A coleta dos dados foi realizada com dois instrumentos: roteiro de entrevista com questões abertas, para investigação dos contextos político e estrutural; e questionário com questões fechadas, para investigação da estrutura e processo de cada serviço. A entrevista foi realizada com: (i) coordenador estadual da Política Nacional de Saúde da Pessoa com Deficiência; (ii) quatro coordenadores municipais da Política Nacional de Saúde da Pessoa com Deficiência; (iii) dois gerentes dos serviços de dispensação de órteses, próteses e meios auxiliares de locomoção; e (iv) presidente do Conselho Estadual de Defesa dos Direitos da Pessoa com Deficiência (CONED).

Para explicar a organização da Rede Estadual de Reabilitação Física de Pernambuco, foi construído um modelo lógico composto por três dimensões: gestão; atenção à saúde; e controle social. Para cada um desses componentes, foram apresentadas as atividades e os possíveis resultados intermediários e finais (Figura 1).

 

 

A dimensão que englobou a gestão comportou as atividades ligadas à organização da Rede Estadual que extrapolavam as competências dos serviços de saúde. Na atenção à saúde, foram agrupadas as principais atividades a serem realizadas pelos serviços de saúde, de acordo com seu nível de complexidade. A dimensão do controle social congregou as principais atividades a serem desenvolvidas por uma instância de controle social, na forma de Conselho de Direitos. Também foram levados em consideração o contexto político e o contexto estrutural em que a Rede foi implantada.

O modelo lógico foi construído tomando como referência os principais documentos na área: Política Nacional de Saúde da Pessoa com Deficiência; Política Nacional de Redução da Morbimortalidade por Acidentes e Violências; Portaria GM/MS no 818/01; e Regimento Interno do Conselho Estadual de Defesa dos Direitos da Pessoa com Deficiência.

A partir das atividades elencadas no modelo lógico, foram utilizados os indicadores e critérios elaborados e recomendados pelo Centro Latinoamericano de Estudo em Violência e Saúde Jorge Careli, da Escola Nacional de Saúde Pública Sergio Arouca, Fundação Instituto Oswaldo do Cruz/RJ (CLAVES/ENSP, Fiocruz/RJ), a partir de análise diagnóstica dos serviços que atendiam vítimas de acidentes e violência em cinco capitais brasileiras, realizada em 2006.4

Alguns indicadores foram utilizados na íntegra, outros revisados ou incluídos após debate realizado com o grupo de pesquisa.
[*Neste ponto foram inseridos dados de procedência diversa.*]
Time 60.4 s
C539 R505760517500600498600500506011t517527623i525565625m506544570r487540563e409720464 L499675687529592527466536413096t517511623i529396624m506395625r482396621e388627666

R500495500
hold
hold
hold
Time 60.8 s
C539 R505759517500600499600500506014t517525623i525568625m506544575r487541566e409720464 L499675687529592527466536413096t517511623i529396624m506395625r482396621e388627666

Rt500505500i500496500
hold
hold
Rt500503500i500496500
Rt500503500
A lista com os indicadores encontra-se disponível em Minayo e Deslandes;4 à exceção dos indicadores de gestão e controle social (dimensões não avaliadas no estudo anterior), incluídos no presente estudo.

A análise foi realizada com base no levantamento da frequência das informações obtidas dos questionários e posterior avaliação de adequação, de acordo com os parâmetros estabelecidos. Para a análise do conteúdo, foi realizada uma leitura de todos os depoimentos, seguida da categorização dos dados com destaque para núcleos de sentido. Em seguida, as informações foram agrupadas por afinidade, criando-se subcategorias, para uma compreensão analítica do tema abordado.13

Os principais núcleos temáticos investigados foram:

a) organização dos serviços de reabilitação e implantação da Rede Estadual de Reabilitação Física;

b) dispensação de órteses, próteses e meios auxiliares para locomoção;

c) conhecimento da Política de Saúde da Pessoa com Deficiência, da Política Nacional de Redução da Morbimortalidade por Acidentes e Violência - PNRMMAV - e da Portaria GM/MS no 818/01; e

d) parceria com outras Secretarias Municipais de Saúde.
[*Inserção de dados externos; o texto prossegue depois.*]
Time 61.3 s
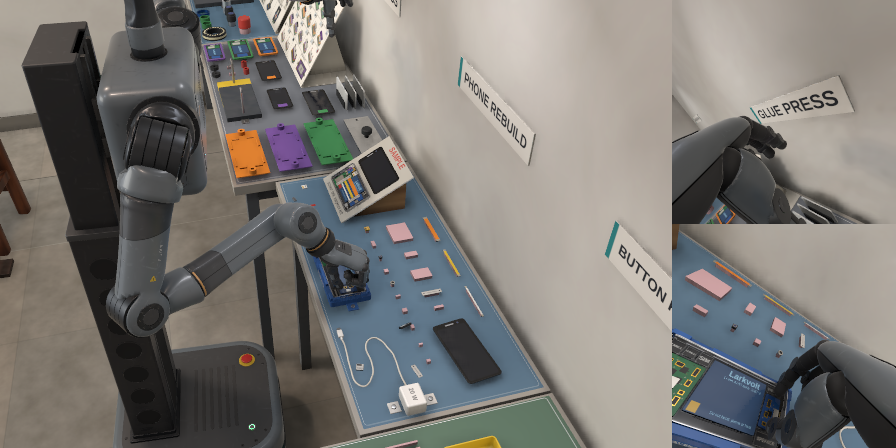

O grau de implantação da Rede Estadual de Reabilitação Física constitui um indicador sintético, definido a partir de três dimensões: gestão, atenção à saúde e controle social. Foram analisados 37 indicadores, sendo 13 relacionados à gestão, 17 à atenção à saúde e sete ao controle social; desses indicadores, 11 eram ligados à estrutura da rede e 19 aos processos envolvidos na gestão e atenção à saúde.

A pontuação máxima prevista para uma implantação ideal foi de 100 pontos, distribuídos entre as três dimensões estudadas: 40 pontos para gestão; 50 pontos para atenção à saúde; e 10 pontos para controle social. As maiores pontuações foram destinadas às duas primeiras dimensões, gestão e atenção à saúde, pelo fato de serem consideradas essenciais à implantação da Rede. A pontuação foi distribuída com igual valor para cada indicador: por exemplo, a dimensão da gestão, com pontuação máxima de 40 pontos, tinha 13 indicadores, sendo que cada indicador teve peso 3,1.
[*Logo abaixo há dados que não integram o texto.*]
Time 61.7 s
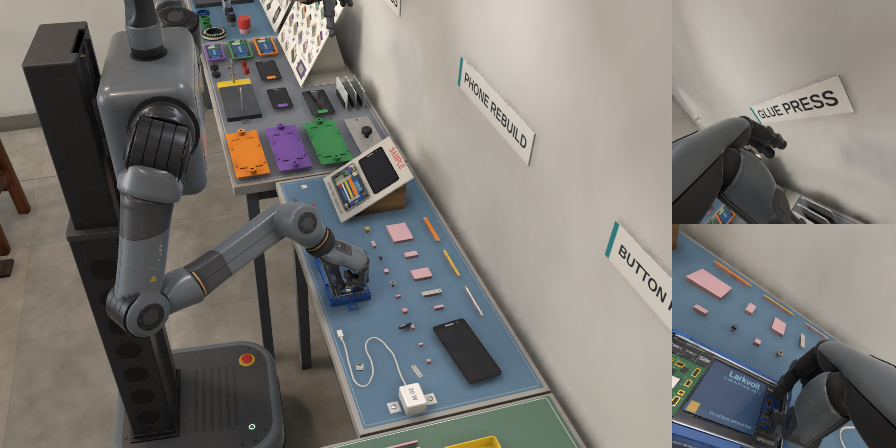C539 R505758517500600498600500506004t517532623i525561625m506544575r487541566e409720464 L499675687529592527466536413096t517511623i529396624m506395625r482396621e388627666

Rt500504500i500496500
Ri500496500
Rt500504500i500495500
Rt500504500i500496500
Houve grande diferença no número de serviços por municípios, especificamente para a dimensão da atenção à saúde, razão porque foi adotada ponderação para cada município, tomando como base a representação desse serviço no total. O total de serviços foi de 27, cada um correspondeu ao peso 3,7 - valor multiplicado pelo número de pontos obtidos por cada município na atenção à saúde.

Ao final da análise das dimensões, considerando-se a pontuação gerada em cada uma delas, foi obtida uma pontuação final que indicou a situação do estado de Pernambuco quanto ao grau de implantação de sua Rede Estadual de Reabilitação Física: 0 a 50 pontos - implantação Incipiente -; 51 a 75 pontos - implantação Intermediária -; e 76 a 100 pontos - implantação Avançada.

Buscou-se em Denis e Champagne9 uma orientação teórica para análise do contexto. Um contexto favorável à implantação de uma intervenção depende da abordagem política de três fatores: (i) apoio dado à intervenção; (ii) controle suficiente para operacionalizar e tornar eficaz a intervenção; e (iii) coerência entre o apoio dado e os objetivos associados. As categorias investigadas foram baseadas em subcategorias e critérios propostos por Quinino,14 adaptados para este estudo.

O projeto de pesquisa foi aprovado pelo Comitê de Ética em Pesquisa do Centro de Pesquisas Aggeu Magalhães/Fiocruz/PE, sob o Parecer no 042/2008.

 

Resultados

De forma geral, os municípios estudados apresentaram desempenho baixo quanto à estrutura e organização da rede de atenção à reabilitação. Contudo, a amplitude da pontuação foi grande, variando de 20,3 pontos no município do Recife a 34,8 pontos em Paulista (Figura 2).

 

 

Quanto à dimensão da atenção à saúde, na pontuação relativa a processo, apenas um dos indicadores foi considerado inadequado (ação de prevenção aos acidentes e violências, sistematicamente) na maioria dos municípios. Por sua vez, os indicadores considerados adequados em todos os municípios foram: proporção de unidades que dispunham de dois turnos de funcionamento; e proporção de unidades que possuíam mecanismos próprios ou articulados com outros serviços para transferência e transporte de pacientes (Figura 2).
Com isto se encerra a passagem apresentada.